8 Key Reasons to Consider a Hybrid Data Integration Solution

Dee Radh

April 23, 2024

The guide “8 Key Reasons to Consider a Hybrid Data Integration Solution” delves deeply into the complexities of managing vast and diverse data environments, particularly emphasizing the merits for data engineers working with on-premises data systems. This comprehensive guide illustrates how hybrid data integration not only addresses existing challenges but also prepares organizations for future data management needs.

One of the primary challenges highlighted in the guide is data fragmentation. Organizations today often operate on a mix of on-premises and cloud-based systems, leading to isolated data silos that can hinder efficient data utilization and business operations. Hybrid data integration solutions bridge these gaps, enabling seamless communication and data flow between disparate systems. This integration is crucial for supporting robust analytics and business intelligence capabilities, as it ensures that data from various sources can be consolidated into a cohesive, accessible format.

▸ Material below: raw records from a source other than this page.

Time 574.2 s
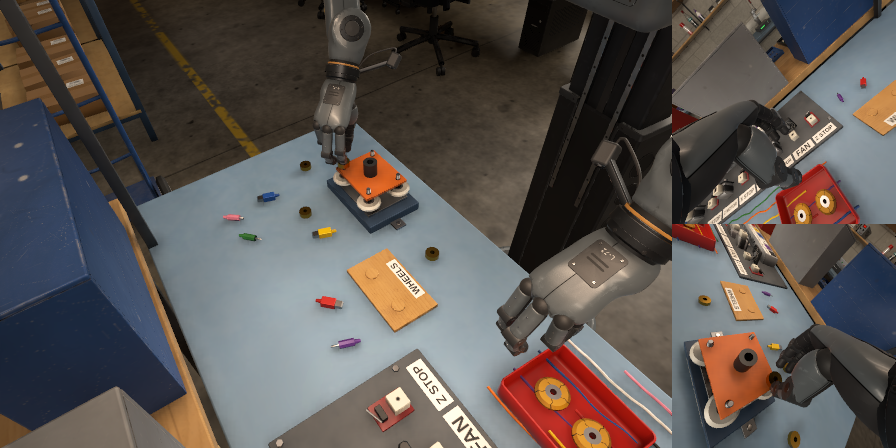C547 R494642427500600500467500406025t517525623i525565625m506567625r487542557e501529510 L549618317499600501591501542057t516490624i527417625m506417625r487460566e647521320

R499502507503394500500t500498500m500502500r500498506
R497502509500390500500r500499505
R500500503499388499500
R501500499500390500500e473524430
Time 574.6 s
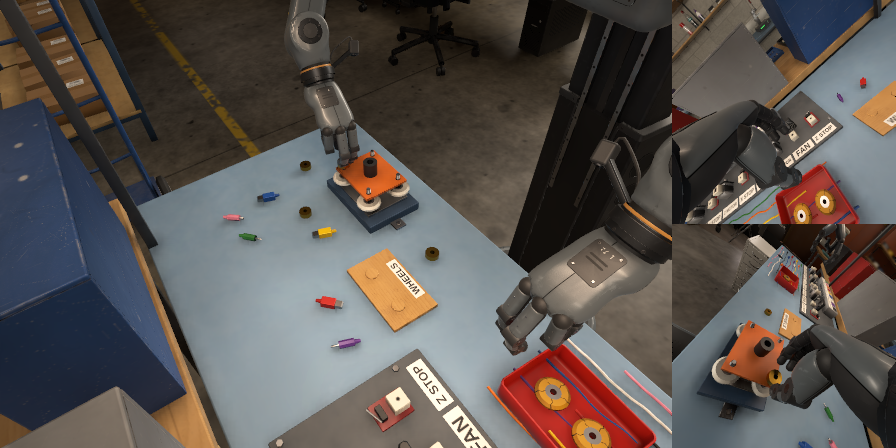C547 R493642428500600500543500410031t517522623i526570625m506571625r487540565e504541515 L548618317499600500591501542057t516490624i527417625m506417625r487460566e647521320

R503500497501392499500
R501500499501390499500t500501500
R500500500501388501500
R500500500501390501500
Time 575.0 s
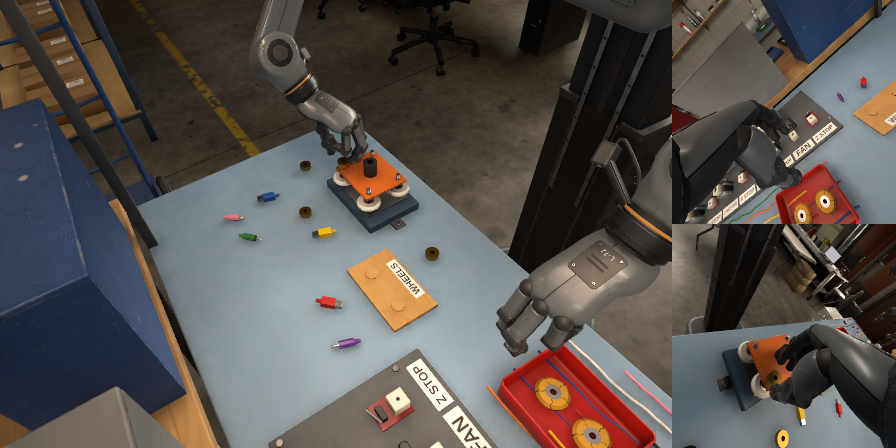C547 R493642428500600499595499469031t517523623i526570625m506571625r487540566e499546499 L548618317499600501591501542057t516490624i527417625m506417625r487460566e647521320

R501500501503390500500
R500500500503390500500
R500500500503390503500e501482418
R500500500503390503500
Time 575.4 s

Data Processing, Security, and Compliance

Resource utilization is another significant aspect addressed by hybrid data integration. This approach allows data engineers to optimally allocate computing resources based on specific needs. For example, processing large volumes of data or handling peak loads may be more feasible using cloud resources due to their scalability and cost-effectiveness. Conversely, certain operations might be better suited to on-premises environments due to performance or security considerations. By balancing these resources, organizations can achieve a more efficient and cost-effective operation.

Security and compliance are paramount in data management, especially with the increasing emphasis on data privacy regulations across different regions. Hybrid data integration systems facilitate adherence to such regulations by enabling organizations to store and manage data in a manner that complies with local data sovereignty laws. Furthermore, these systems enhance data security through advanced measures such as encryption and detailed access controls, ensuring that sensitive information is protected across all environments.

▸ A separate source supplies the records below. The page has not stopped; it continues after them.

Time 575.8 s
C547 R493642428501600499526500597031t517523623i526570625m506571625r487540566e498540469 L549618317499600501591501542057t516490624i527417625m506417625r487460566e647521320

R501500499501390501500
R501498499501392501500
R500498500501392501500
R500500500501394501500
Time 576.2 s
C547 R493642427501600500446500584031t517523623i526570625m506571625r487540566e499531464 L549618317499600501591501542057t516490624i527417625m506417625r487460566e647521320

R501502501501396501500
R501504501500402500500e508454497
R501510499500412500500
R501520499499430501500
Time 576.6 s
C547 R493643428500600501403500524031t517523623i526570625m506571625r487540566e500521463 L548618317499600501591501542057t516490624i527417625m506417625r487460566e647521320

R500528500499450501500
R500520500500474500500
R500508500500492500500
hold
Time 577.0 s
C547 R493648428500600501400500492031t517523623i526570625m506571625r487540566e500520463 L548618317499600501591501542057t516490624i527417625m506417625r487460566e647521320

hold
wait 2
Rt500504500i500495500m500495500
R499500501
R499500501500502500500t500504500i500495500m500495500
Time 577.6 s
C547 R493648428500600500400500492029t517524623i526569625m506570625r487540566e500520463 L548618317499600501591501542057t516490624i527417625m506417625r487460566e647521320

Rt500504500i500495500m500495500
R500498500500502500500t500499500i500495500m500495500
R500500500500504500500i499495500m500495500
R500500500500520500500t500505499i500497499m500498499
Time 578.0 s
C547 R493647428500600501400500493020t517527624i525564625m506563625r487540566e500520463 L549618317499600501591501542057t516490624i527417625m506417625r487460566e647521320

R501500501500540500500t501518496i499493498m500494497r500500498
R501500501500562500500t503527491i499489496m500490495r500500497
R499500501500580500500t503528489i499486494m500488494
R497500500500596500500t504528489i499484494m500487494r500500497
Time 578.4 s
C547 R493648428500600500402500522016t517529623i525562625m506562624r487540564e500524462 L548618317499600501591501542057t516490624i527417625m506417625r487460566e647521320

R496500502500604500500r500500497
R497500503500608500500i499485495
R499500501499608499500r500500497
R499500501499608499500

Improving Resource Management

Business agility is greatly enhanced through hybrid data integration. The flexibility provided by these systems allows organizations to swiftly adapt to changing business conditions and data requirements. Whether scaling up operations to meet increased demand or integrating new technologies, hybrid solutions offer the agility needed to respond effectively to dynamic market conditions. This adaptability is crucial for maintaining competitiveness and operational efficiency.

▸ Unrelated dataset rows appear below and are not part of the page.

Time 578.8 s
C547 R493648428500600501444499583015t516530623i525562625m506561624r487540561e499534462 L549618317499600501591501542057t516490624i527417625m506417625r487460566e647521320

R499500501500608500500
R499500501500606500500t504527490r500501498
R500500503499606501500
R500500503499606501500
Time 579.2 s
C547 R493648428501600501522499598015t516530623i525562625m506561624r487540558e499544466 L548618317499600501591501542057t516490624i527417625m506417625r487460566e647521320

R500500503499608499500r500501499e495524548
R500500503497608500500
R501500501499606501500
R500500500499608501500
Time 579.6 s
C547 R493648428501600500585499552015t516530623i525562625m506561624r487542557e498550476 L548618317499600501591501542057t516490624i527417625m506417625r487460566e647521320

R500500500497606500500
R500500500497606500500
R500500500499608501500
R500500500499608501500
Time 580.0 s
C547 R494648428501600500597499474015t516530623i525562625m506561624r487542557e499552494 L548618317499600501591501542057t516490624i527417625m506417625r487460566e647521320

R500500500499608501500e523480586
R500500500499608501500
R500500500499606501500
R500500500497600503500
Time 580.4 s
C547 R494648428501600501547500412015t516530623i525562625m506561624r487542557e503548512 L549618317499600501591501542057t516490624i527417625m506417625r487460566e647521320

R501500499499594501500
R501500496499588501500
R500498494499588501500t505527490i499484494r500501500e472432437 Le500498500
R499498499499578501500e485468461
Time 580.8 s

Cost management is another benefit of hybrid data integration. By leveraging the specific advantages of both on-premises and cloud environments, organizations can optimize their operational expenditures. Cloud environments, for instance, allow for scaling resources up or down based on current needs, which can significantly reduce costs during periods of low demand. Conversely, maintaining critical operations on-premises can mitigate risks associated with third-party services and fluctuating cloud pricing models.

Building a Better Business Ecosystem

The guide also discusses the importance of digital ecosystems and the integration of services from various external partners. Hybrid data integration supports these efforts by enabling seamless data exchanges and collaborations, thereby expanding business capabilities and facilitating entry into new markets or sectors.

Self-service integration capabilities are emphasized as a key feature of modern hybrid systems. These allow business users and departmental staff to manage their integration tasks directly, which speeds up processes and enhances overall business agility. The empowerment of non-specialist users to perform complex integrations democratizes data handling and accelerates decision-making processes.

Lastly, the guide touches on the future-proof nature of hybrid data integration solutions. As technologies evolve, organizations equipped with hybrid systems can easily integrate new tools and platforms without needing to overhaul their existing data infrastructure. This readiness not only protects the organization’s investment in technology but also ensures it can continuously adapt to the latest innovations and industry standards.

In conclusion, hybrid data integration offers a versatile and strategic solution for managing complex data environments, particularly benefiting organizations that manage a blend of on-premises and cloud-based data systems. Actian Data Platform, a hybrid data integration solution addresses the multifaceted challenges presented throughout the guide. For data engineers dealing with data that resides on-premises, in the cloud, and in hybrid environments, downloading the “8 Key Reasons to Consider a Hybrid Data Integration Solution” guide is an essential step towards developing a future-proof data strategy.

About Dee Radh

Data Intelligence

The Journey to Data Mesh – Part 3 – Creating Your First Data Products

Actian Corporation

April 22, 2024

While the literature on data mesh is extensive, it often describes a final state, rarely how to achieve it in practice. The question then arises:

What approach should be adopted to transform data management and implement a data mesh?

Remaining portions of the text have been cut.